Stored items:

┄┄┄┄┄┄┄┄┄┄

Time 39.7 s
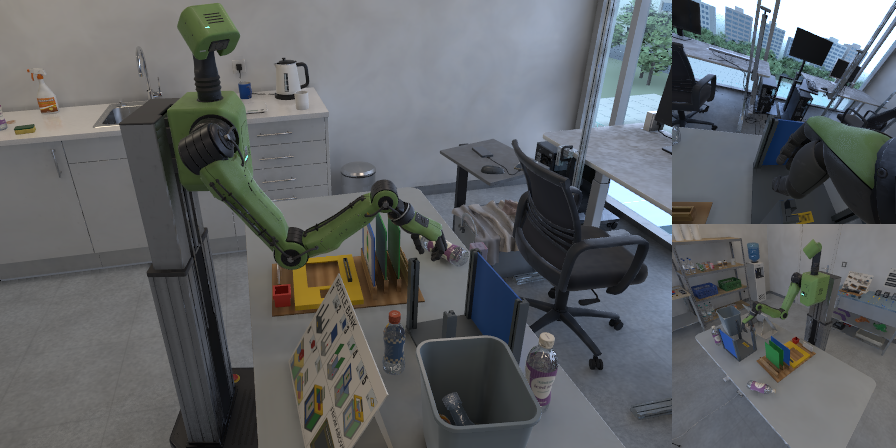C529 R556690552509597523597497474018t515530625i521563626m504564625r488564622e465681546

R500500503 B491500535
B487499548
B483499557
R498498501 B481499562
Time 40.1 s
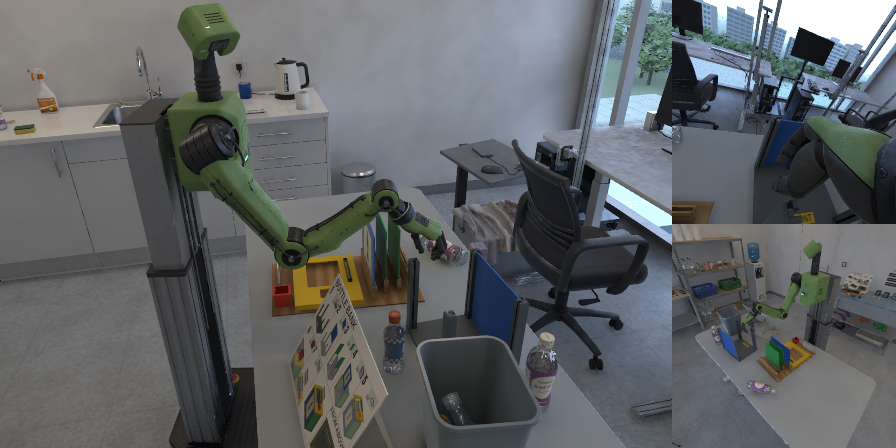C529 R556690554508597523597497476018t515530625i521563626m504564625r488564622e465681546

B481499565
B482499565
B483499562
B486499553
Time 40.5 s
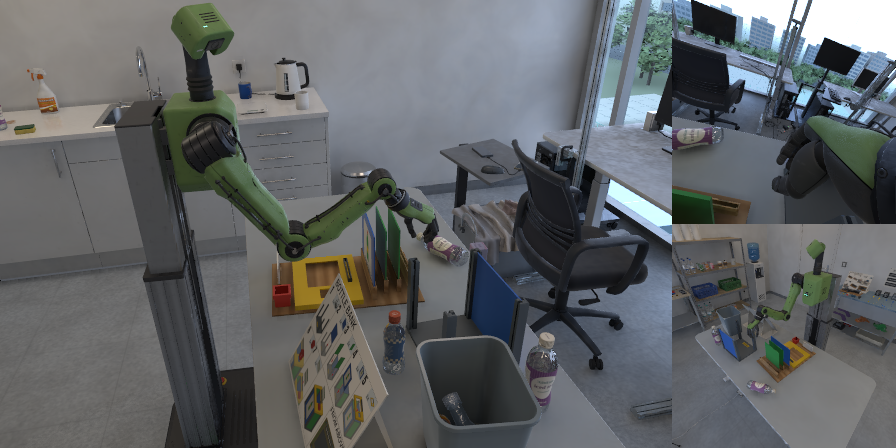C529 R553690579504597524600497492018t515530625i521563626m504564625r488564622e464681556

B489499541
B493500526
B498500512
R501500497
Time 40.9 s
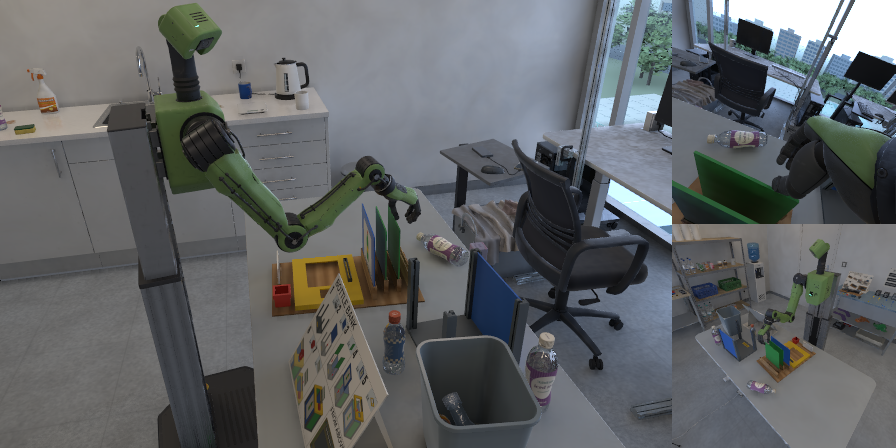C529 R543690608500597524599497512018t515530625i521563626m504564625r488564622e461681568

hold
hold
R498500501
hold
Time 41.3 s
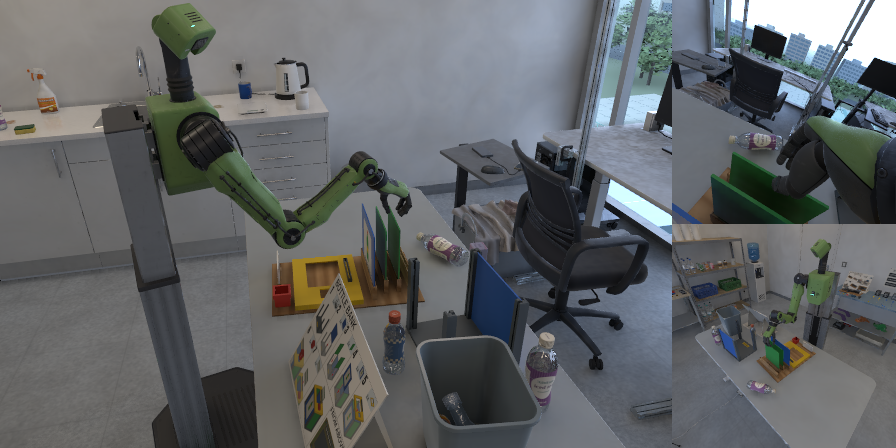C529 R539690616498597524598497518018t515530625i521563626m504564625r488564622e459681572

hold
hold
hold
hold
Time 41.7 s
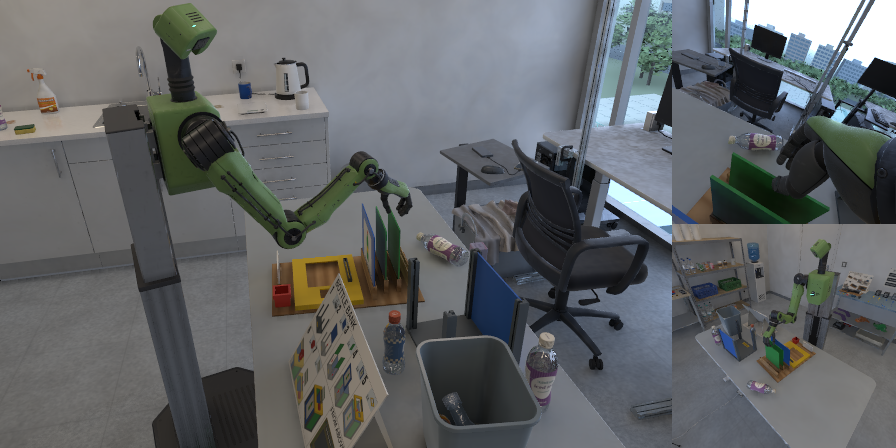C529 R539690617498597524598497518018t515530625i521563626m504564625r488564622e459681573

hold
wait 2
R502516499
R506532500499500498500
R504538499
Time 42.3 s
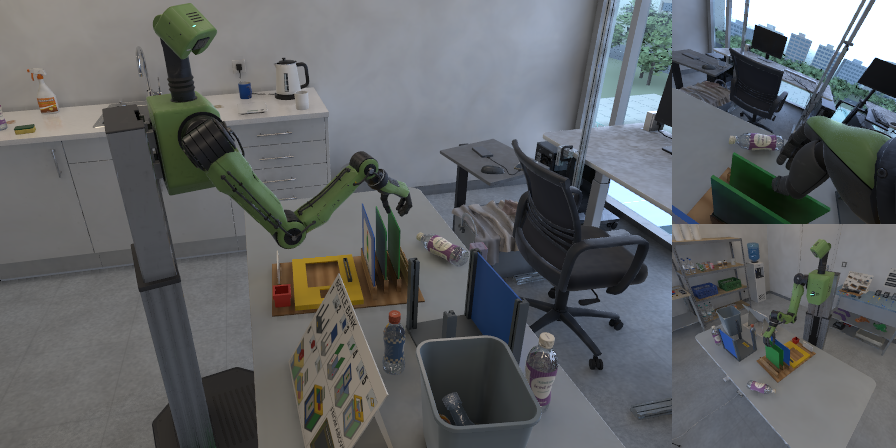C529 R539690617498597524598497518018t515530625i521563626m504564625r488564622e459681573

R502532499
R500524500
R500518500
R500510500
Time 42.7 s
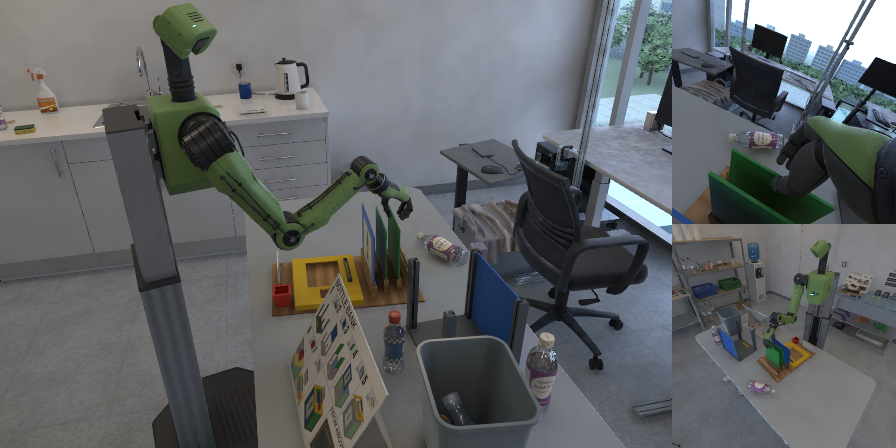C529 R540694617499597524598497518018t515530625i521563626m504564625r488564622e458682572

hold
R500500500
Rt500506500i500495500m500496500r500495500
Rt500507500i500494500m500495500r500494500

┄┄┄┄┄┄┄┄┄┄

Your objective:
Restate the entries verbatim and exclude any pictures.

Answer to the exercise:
Time 39.7 s
C529 R556690552509597523597497474018t515530625i521563626m504564625r488564622e465681546

R500500503 B491500535
B487499548
B483499557
R498498501 B481499562
Time 40.1 s
C529 R556690554508597523597497476018t515530625i521563626m504564625r488564622e465681546

B481499565
B482499565
B483499562
B486499553
Time 40.5 s
C529 R553690579504597524600497492018t515530625i521563626m504564625r488564622e464681556

B489499541
B493500526
B498500512
R501500497
Time 40.9 s
C529 R543690608500597524599497512018t515530625i521563626m504564625r488564622e461681568

hold
hold
R498500501
hold
Time 41.3 s
C529 R539690616498597524598497518018t515530625i521563626m504564625r488564622e459681572

hold
hold
hold
hold
Time 41.7 s
C529 R539690617498597524598497518018t515530625i521563626m504564625r488564622e459681573

hold
wait 2
R502516499
R506532500499500498500
R504538499
Time 42.3 s
C529 R539690617498597524598497518018t515530625i521563626m504564625r488564622e459681573

R502532499
R500524500
R500518500
R500510500
Time 42.7 s
C529 R540694617499597524598497518018t515530625i521563626m504564625r488564622e458682572

hold
R500500500
Rt500506500i500495500m500496500r500495500
Rt500507500i500494500m500495500r500494500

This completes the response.